Coase’s analysis was compelling for economists because it reconciled nonmarket organization (the internal coordination of firms) with the assumption of the efficiency properties of a competitive market. The much stronger argument based on nonconvexities is a harder sell because it also calls into question the premise of market efficiency.
Is there a good (preferably recent) analysis of the recent increase in monopolization from this Coasian/institutionalist perspective? Also, is there such analysis for the evolution of high tech (mostly "Silicon Valley"-type) firms and whether they face new/different cost-benefit analyses relative to older firms?
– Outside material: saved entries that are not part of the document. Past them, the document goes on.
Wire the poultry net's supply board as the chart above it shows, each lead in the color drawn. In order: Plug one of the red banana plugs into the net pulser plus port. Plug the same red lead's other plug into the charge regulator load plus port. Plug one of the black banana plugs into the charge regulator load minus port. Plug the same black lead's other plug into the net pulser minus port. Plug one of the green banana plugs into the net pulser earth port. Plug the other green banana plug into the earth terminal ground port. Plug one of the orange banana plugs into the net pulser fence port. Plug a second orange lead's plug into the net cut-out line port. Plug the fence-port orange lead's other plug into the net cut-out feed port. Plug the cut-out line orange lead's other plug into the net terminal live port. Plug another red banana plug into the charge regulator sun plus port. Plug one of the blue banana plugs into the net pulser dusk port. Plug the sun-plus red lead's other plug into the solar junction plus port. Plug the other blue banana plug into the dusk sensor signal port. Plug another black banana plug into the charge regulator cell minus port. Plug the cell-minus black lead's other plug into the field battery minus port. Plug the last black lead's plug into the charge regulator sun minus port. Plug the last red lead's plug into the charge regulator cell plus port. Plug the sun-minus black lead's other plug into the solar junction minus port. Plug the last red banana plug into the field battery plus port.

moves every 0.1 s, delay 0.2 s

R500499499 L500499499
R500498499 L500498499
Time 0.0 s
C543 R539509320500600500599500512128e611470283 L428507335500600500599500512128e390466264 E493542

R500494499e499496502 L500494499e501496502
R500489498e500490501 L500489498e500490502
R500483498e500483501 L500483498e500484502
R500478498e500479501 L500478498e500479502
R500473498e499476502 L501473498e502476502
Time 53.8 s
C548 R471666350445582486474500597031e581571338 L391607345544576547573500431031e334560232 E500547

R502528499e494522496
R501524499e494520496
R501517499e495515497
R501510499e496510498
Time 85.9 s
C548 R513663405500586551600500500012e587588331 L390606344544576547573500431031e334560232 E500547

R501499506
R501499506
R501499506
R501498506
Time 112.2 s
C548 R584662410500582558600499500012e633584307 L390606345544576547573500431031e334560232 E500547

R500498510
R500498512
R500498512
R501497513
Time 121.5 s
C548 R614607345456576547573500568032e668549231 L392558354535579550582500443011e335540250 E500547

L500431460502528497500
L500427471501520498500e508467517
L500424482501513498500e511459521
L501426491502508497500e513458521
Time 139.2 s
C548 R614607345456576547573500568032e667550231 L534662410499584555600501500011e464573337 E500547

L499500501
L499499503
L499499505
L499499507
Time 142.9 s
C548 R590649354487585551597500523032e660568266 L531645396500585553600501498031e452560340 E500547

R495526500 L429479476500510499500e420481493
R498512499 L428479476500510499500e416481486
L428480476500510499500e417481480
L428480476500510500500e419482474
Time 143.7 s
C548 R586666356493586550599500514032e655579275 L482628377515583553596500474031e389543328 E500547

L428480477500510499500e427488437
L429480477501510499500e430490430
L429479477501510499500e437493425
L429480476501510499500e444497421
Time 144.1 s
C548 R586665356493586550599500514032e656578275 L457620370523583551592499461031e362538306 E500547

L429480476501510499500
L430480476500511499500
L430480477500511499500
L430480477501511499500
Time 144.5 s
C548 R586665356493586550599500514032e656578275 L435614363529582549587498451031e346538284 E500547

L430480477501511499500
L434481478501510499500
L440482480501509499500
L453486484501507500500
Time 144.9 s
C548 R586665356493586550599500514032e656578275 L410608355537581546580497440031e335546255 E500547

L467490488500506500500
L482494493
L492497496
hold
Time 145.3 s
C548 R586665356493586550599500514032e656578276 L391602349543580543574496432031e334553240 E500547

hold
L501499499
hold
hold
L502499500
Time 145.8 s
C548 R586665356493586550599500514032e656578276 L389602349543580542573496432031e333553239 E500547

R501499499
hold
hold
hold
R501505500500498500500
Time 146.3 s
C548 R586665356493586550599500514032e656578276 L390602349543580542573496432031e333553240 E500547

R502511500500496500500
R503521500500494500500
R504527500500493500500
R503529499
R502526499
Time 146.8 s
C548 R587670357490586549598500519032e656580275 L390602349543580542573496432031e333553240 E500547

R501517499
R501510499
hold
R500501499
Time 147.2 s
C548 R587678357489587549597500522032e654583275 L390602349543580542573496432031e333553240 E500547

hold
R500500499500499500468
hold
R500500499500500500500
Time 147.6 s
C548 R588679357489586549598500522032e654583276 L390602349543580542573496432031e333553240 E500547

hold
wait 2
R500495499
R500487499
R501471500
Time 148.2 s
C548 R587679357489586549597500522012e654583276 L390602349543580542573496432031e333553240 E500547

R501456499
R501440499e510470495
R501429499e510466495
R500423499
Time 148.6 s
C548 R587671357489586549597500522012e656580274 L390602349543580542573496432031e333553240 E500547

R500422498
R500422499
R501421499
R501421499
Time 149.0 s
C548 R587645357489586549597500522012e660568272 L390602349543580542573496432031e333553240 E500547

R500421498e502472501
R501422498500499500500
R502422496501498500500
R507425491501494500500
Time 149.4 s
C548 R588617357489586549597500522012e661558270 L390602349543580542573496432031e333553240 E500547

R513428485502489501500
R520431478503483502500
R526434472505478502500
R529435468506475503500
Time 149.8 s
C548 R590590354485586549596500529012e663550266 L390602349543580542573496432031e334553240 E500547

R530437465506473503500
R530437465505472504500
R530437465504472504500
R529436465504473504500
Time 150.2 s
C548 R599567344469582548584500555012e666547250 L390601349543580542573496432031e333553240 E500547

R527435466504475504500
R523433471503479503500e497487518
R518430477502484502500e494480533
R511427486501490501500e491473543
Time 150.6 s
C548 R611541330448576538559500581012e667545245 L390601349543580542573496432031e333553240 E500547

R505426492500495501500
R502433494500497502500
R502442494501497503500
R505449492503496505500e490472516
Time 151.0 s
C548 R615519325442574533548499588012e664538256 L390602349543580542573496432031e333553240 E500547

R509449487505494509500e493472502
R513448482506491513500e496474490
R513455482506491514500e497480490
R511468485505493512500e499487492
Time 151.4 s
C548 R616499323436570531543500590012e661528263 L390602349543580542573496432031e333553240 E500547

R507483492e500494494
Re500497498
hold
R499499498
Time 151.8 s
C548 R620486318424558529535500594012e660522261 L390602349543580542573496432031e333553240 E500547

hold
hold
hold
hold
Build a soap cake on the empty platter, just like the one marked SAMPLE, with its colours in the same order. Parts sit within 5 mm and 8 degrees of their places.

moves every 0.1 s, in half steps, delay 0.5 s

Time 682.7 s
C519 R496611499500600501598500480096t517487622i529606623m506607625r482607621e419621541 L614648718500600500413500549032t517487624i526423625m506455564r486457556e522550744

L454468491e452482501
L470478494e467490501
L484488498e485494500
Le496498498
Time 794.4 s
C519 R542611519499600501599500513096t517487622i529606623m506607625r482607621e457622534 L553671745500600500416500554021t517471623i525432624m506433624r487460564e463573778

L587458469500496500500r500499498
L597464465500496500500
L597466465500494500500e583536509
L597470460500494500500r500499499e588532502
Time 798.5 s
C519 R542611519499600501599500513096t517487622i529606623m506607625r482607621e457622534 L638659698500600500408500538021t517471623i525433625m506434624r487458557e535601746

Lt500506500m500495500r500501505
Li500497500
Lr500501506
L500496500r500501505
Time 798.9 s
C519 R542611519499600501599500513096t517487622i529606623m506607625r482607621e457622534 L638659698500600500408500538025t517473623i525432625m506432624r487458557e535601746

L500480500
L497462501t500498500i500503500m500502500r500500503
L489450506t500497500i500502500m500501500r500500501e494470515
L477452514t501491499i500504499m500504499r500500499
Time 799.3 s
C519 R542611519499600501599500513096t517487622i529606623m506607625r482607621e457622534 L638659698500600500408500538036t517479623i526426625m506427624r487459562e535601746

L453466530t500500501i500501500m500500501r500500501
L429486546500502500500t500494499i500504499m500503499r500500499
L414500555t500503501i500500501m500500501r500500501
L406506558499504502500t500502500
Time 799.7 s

ReplyDeleteEddie: There's a burgeoning literature in the decline of competition and its role in increasing the profit share; you may know it better than I do. I've dipped in here and there, and I haven't seen any application of Coase. As for high tech, I haven't looked at this at all, but I suspect you would find more references there to transaction costs.
ReplyDeleteOver at Naked Capitalism, where the OP was reposted, I recommended the work of Eileen Appelbaum. Her recent article, "“Domestic Outsourcing, Rent Seeking, and Increasing Inequality” in the Review of Radical Political Economics is paywalled, but she has a different version, “What’s Behind the Increase in Inequality?” up at the Center for Economics and Policy Research (CEPR) website. Coasian it ain't, however.